Do total de grandes e médios partidos brasileiros que orbitam do centro à direita, apenas o PL de Flávio Bolsonaro e o PSD de Ronaldo Caiado lançaram candidatos, sendo que nenhum deles conseguiu atrair os demais para uma aliança formal.
Publicamente a explicação dada é que esses partidos preferem priorizar a eleição de deputados federais e senadores, sendo que uma coligação nacional poderia dificultar esse objetivo em estados menos propensos a votar no candidato nacional aliado.
Em linhas gerais, argumenta-se que uma aliança formal com Flávio seria prejudicial aos postulantes a uma vaga de deputado ou senador pelo Nordeste, já que essa é majoritariamente uma região mais simpática a Lula.
Para o petista, cujos aliados meses atrás flertaram com uma tentativa de aliança com MDB e PSD, a lógica se aplicaria, mas em relação ao Sul e Centro-Oeste, com inclinação mais bolsonarista.
Nos bastidores, o fracasso de Flávio Bolsonaro em atrair a aliança de partidos de centro-direita e direita representa também uma incerteza dessas legendas sobre as perspectivas da vitória do filho de Jair Bolsonaro em outubro.
Como mostrou o SBT News, o isolamento de Flávio, que vai para a disputa com Lula amparado apenas no PL, representa uma marca inédita desde a redemocratização. Em nenhuma das nove disputas até agora um dos líderes nas pesquisas chegou à disputa sem qualquer tipo de aliança.
Lula, que vai tentar seu quarto mandato, terá o apoio de sete partidos de centro-esquerda e de esquerda –PT, PSB, PDT, PSOL, Rede, PV e PC do B.
Outro ponto que pesou na ausência dos medalhões da centro-direita é a perspectiva de poder. Com boa parte dessas legendas tem o fisiologismo como marca indelével, buscando participar de governos de direita ou de esquerda, a neutralidade facilita as negociações com o vencedor, seja ele quem for.

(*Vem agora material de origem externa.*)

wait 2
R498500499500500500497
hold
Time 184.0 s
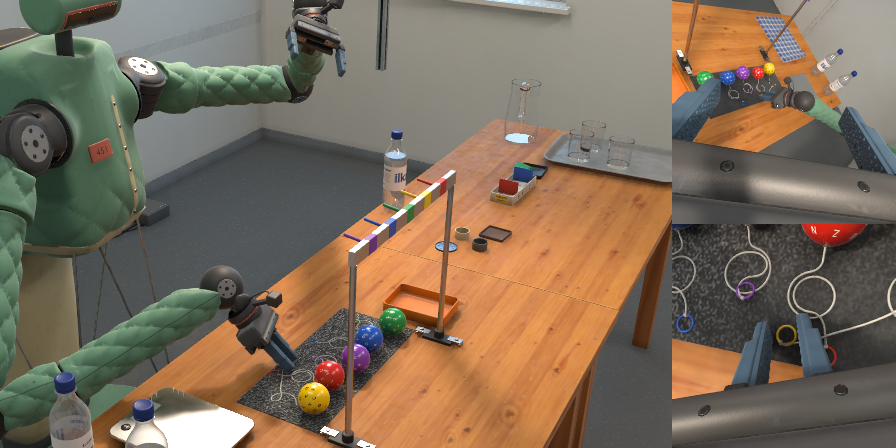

O exemplo de 2022 é didático
PP e Republicanos apoiaram formalmente, na ocasião, a tentativa de reeleição de Jair Bolsonaro (PL). Derrotados nas urnas, passaram por uma espécie de quarentena no primeiro semestre de 2023.
Somente após isso conseguiram emplacar 1 ministro cada um na gestão Lula –sendo que MDB, PSD e União Brasil, que ou não tiveram candidatos ou lançaram nomes derrotados ainda no primeiro turno, receberam nove ministérios já no início da gestão petista.
O tamanho das alianças também define o tempo de propaganda eleitoral na TV e rádio, que começa no dia 28.
O tempo oficial ainda será anunciado pelo TSE (Tribunal Superior Eleitoral), mas projeção feita pelo SBT News mostra que Lula deve ficar com cerca de 44% de todo o horário destinado à campanha presidencial.
Flávio ficaria com cerca de 34%; Ronaldo Caiado (PSD), com cerca de 16% e Augusto Cury (Avante), com cerca de 5%.
Os demais candidatos não terão direito a aparecer na propaganda de TV pelo fato de seus partidos não terem atingido um percentual de desempenho mínimo nas urnas, em 2022, ou por não existir à época, que é o caso do recém-criado Missão, de Renan Santos.
Veja o histórico dos seis partidos hoje neutros, de 1989 a 2022
UNIÃO BRASIL
Formado em 2022 pela fusão de DEM (ex-PFL) e PSL
- 1989 - candidatura própria de Aureliano Chaves
- 1994 - integrou a vitoriosa coligação de Fernando Henrique Cardoso (PSDB)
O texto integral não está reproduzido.